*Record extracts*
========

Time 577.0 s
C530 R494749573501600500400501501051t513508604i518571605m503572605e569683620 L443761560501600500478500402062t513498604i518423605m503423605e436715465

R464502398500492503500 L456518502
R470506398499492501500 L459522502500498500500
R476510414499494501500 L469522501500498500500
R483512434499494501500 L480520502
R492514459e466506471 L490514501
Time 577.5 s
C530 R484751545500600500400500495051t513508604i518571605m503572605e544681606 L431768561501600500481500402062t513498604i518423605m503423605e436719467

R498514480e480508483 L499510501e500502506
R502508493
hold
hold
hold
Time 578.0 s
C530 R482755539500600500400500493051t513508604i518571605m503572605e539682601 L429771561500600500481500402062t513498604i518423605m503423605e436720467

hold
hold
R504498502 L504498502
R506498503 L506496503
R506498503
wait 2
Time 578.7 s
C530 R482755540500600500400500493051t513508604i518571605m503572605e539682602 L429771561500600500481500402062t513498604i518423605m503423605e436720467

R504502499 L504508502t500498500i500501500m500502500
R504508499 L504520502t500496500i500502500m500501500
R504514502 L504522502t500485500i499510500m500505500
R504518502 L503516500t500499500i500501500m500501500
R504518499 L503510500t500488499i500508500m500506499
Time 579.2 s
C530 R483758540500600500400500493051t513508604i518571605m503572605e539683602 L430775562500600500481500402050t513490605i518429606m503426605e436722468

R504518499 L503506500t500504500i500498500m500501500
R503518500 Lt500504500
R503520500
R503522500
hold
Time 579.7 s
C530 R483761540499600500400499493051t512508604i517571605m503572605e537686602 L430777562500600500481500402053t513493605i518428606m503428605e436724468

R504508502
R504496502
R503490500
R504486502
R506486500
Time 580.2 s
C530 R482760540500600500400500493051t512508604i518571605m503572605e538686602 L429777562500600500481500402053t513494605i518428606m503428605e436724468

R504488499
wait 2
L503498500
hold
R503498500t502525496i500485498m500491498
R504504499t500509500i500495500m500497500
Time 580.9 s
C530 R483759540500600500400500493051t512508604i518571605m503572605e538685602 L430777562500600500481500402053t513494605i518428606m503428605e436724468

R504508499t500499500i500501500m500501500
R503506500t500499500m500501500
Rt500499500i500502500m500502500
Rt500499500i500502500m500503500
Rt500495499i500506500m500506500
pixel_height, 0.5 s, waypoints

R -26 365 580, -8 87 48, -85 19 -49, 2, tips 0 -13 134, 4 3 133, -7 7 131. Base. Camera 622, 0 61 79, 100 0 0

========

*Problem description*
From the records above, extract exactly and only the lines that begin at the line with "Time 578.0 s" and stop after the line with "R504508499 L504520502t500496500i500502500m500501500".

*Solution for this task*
Time 578.0 s
C530 R482755539500600500400500493051t513508604i518571605m503572605e539682601 L429771561500600500481500402062t513498604i518423605m503423605e436720467

hold
hold
R504498502 L504498502
R506498503 L506496503
R506498503
wait 2
Time 578.7 s
C530 R482755540500600500400500493051t513508604i518571605m503572605e539682602 L429771561500600500481500402062t513498604i518423605m503423605e436720467

R504502499 L504508502t500498500i500501500m500502500
R504508499 L504520502t500496500i500502500m500501500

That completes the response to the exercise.